Microsoft’s Apollo design seems to be primarily tuned for high tasks churn, and at peak times is capable of handling more than 100k of scheduling requests per second on a ca. 20k nodes cluster. Apollo uses a set of per-job schedulers called Job Managers (JM) wherein a single job entity contains a multiplicity of tasks which are then scheduled and executed on computing nodes. Tasks are generally short-lived batch jobs (Boutin et al., 2014). Apollo has a centralised Resource Monitor (RM), while each node runs its own Process Node (PN) with its own queue of tasks. Each PN is responsible for local scheduling decisions and can independently reorder its job queue to allow smaller tasks to be executed immediately, while larger tasks wait for resources to become available. Additionally, PN computes a wait-time matrix based on its queue which publicises the future availability of the node’s resources. Scheduling decisions are made optimistically by JMs based on the shared cluster’s resource state, which is continuously retrieved and aggregated by RM. This design helps to avoid decisions which are suboptimal and conflicting were the architecture to be completely decentralised.

Furthermore, Apollo splits tasks into those which are regular and those which are opportunistic. Opportunistic tasks are used to fill resource gaps left by regular tasks. The system also prevents overloading the cluster by limiting the total number of regular tasks that can be run on a cluster. Apollo implements locality optimisation by taking into consideration the location of data for a given task. For example, the system will score nodes higher if the required files are already on the local drive as opposed to machines needing to download data (Boutin et al., 2014).
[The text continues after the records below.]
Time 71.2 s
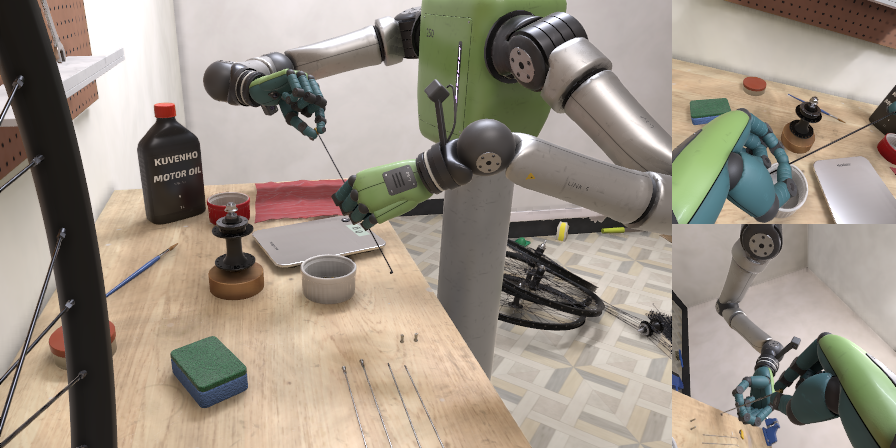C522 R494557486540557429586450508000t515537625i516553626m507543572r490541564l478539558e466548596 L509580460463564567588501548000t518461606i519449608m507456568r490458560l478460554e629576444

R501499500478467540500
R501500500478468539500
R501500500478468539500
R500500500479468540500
Historically, Omega was a spinoff from Google’s Borg scheduler. Despite the various optimisations acquired by Borg over the years, including internal parallelism and multi-threading, in order to address the issues of head-of-line blocking and scalability problems, Google decided to create an Omega scheduler from the ground up (Schwarzkopf et al., 2013). Omega introduced several innovations, such as storing the state of the cluster in a centralised Paxos-based store that was accessed by multiple components simultaneously. The eventual conflicts were resolved by optimistic locking concurrency control. This feature allowed Omega to run several schedulers at the same time and improve the scheduling throughput. Many of Omega’s innovations have since been folded into Borg (Burns et al., 2016).

Omega’s authors highlight the disadvantages of the shared state and parallel reservation of resources, namely: (i) the state of a node could have changed considerably when the allocation decision was being made, and it is no longer possible for this node to accept a job; (ii) two or more allocations to the same node could have conflicted and both scheduling decisions are nullified; and (iii) this strategy introduces significant difficulties when gang-scheduling a batch of jobs as (i) or (ii) are happening (Schwarzkopf et al., 2013).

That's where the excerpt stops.